I would not generalise. This generation perhaps has a new lens on where they think value will be created. Perhaps that will not be from the traditional businesses. Maybe there’s faster value to be created if you were to capture the AI revolution. But, it’s hard to set up a business that’s going to benefit from AI so perhaps it’s easier to invest. Over time, maybe you build businesses too that are in native AI. It’s happening elsewhere and you will see activity in native AI in India too.

So, they’re looking to invest in AI?

There are trying to figure out how to play the AI game. There’s a paradigm shift of how risk is being assessed in businesses which can be quickly disrupted by AI. There’s a huge opportunity of investment in AI that will benefit from AI. Also, doing business requires a certain amount of tenacity and investing requires a different kind of tenacity. So some are saying they prefer to be investors and have calibrated exposure across businesses as opposed to just one. There are so many ways in which families are evolving.

Is Temasek on track to invest what it had planned to?

We had said we would look to invest $10 billion over a three-year period if we find the opportunity, so that’s about $3 billion a year, give or take. Last year we hit $3 billion plus with some big investments like VFS Global and Haldiram. This year is still ongoing, so let’s see. The opportunities remain significant.

Do you see any risks to this big opportunity?

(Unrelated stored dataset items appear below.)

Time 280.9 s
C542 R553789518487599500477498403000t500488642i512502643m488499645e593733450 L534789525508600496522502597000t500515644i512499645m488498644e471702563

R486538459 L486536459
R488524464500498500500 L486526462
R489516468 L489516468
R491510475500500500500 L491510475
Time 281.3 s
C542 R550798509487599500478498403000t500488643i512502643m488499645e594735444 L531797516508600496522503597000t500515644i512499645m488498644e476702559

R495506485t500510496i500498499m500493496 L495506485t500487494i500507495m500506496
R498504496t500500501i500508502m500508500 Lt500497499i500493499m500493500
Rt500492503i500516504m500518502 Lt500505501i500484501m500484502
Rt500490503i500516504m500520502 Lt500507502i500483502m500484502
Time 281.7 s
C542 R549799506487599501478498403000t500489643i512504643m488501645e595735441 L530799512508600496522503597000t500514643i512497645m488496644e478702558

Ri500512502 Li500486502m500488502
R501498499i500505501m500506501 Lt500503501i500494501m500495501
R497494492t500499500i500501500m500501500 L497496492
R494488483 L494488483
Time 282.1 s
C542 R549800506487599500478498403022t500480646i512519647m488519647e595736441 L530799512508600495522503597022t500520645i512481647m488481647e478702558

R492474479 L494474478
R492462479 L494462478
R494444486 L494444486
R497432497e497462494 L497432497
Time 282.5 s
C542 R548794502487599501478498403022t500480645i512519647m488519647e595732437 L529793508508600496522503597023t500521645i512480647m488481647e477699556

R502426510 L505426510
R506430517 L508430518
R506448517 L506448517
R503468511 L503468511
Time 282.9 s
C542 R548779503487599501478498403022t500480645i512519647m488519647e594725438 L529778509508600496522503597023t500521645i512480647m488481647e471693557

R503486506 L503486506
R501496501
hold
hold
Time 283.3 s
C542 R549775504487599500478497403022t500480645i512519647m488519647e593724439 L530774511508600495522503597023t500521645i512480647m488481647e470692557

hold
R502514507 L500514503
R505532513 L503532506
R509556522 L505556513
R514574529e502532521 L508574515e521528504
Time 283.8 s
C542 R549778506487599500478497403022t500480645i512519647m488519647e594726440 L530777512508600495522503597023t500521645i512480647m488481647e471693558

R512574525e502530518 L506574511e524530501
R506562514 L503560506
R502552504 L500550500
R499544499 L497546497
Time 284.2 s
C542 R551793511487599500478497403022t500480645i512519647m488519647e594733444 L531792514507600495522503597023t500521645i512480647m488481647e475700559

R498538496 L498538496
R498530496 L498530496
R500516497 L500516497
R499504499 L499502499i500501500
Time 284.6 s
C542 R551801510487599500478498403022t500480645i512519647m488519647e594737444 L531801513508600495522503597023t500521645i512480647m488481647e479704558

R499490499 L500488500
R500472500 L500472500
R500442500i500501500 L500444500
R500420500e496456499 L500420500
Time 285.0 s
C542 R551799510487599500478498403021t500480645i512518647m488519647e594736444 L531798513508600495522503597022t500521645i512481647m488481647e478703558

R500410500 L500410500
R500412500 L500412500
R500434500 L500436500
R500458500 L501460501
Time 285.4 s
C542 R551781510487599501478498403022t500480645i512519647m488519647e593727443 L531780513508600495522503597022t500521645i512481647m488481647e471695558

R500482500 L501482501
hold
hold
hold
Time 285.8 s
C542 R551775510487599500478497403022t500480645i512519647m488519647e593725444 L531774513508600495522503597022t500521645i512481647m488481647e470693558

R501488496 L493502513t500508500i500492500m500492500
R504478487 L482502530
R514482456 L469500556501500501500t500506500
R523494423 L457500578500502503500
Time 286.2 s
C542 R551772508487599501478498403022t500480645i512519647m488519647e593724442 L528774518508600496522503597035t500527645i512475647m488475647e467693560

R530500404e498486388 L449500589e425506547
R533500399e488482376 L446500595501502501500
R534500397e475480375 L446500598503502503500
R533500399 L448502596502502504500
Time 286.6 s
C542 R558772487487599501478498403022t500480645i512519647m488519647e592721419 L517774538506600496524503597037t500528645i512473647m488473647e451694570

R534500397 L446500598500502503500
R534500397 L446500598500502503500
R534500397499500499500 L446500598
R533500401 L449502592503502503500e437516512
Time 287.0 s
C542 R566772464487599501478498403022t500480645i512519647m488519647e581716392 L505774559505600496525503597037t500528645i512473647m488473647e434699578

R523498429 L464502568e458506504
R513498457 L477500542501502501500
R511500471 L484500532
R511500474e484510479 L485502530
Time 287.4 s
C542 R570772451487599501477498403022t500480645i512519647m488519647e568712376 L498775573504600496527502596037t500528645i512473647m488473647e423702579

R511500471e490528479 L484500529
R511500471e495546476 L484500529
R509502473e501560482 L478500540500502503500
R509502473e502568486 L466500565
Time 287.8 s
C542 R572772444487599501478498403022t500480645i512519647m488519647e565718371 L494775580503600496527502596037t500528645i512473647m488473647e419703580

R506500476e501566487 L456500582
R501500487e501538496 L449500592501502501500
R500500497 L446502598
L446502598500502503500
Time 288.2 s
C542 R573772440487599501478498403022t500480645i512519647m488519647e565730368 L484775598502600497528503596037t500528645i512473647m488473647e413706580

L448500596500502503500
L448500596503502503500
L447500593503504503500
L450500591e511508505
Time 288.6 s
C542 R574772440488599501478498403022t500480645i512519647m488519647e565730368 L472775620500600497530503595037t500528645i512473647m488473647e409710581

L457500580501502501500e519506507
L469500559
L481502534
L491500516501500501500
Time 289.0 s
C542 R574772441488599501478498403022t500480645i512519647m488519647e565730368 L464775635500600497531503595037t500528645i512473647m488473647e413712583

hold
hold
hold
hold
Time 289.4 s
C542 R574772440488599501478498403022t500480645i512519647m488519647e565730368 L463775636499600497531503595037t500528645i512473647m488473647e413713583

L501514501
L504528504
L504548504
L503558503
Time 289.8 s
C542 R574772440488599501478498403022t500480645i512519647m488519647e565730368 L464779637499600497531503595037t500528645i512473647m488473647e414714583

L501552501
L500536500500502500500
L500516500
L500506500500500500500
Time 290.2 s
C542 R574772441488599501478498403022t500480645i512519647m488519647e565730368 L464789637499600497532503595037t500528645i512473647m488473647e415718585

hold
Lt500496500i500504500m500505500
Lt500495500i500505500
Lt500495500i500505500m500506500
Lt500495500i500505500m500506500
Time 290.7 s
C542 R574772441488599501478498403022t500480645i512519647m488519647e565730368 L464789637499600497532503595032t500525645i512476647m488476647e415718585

There are always risks. We’re seeing some slowdown in the SME/MME space that could impact some demand and credit growth. It requires attention and attention is being paid from the Central Bank and lenders. On geopolitics, settling the current uncertainties would help — uncertainty creates volatility. If that noise eases, we can act with more confidence. Beyond that, government policy has been consistent; the economy is growing well; monetary policy has been managed strongly; FX reserves are strong. So, the risks don’t look systemic. Flows into the markets via SIPs is strong, that’s important. The risk is probably at the company-specific level.

Consumption has slowed…

Any economy needs tools to sustain growth. In India, the government has implemented tools such as tax measures and liquidity management. Consumption may have slowed, but what is driving growth is infrastructure spend. Also profitability of companies is improving, domestic capital formation is phenomenal and helps access to capital. There’s also focus on upskilling and moving the workforce to Industry 4.0. It’s a journey. Until then, you use policy and financial tools to keep growth going and avoid shocks.

Last year, India was 8% of your global portfolio. Where do you see it in 2030?

We’re bottom‑up investors and invest capital wherever the opportunity is globally. How much that is as a relative share of the global portfolio thus depends on our activities in other markets too. But today, given the opportunity in India, we are investing more in India than we did in the past, and we see our India exposure going up.